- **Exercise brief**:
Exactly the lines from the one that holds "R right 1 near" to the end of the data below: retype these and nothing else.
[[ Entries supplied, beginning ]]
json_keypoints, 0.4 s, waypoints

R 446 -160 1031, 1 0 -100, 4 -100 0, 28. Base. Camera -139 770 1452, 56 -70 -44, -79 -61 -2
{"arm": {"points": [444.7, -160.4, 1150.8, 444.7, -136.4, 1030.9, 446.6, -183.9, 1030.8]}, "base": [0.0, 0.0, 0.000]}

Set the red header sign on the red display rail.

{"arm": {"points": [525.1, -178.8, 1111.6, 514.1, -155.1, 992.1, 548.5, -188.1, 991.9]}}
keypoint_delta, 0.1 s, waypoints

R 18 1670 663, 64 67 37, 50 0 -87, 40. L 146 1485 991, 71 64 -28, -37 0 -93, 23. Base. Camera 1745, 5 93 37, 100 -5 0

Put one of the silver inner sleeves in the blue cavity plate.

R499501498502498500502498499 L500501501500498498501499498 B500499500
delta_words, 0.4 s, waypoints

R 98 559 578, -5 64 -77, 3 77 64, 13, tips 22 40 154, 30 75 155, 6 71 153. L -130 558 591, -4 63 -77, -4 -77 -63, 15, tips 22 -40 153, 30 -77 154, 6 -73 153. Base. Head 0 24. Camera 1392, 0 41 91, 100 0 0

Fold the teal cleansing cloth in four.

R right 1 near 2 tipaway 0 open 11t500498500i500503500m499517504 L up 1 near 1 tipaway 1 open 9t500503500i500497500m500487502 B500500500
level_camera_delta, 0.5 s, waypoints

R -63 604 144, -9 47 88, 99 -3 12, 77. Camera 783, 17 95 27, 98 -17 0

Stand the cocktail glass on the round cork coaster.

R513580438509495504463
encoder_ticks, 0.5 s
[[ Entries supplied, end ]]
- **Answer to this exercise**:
R right 1 near 2 tipaway 0 open 11t500498500i500503500m499517504 L up 1 near 1 tipaway 1 open 9t500503500i500497500m500487502 B500500500
level_camera_delta, 0.5 s, waypoints

R -63 604 144, -9 47 88, 99 -3 12, 77. Camera 783, 17 95 27, 98 -17 0

Stand the cocktail glass on the round cork coaster.

R513580438509495504463
encoder_ticks, 0.5 s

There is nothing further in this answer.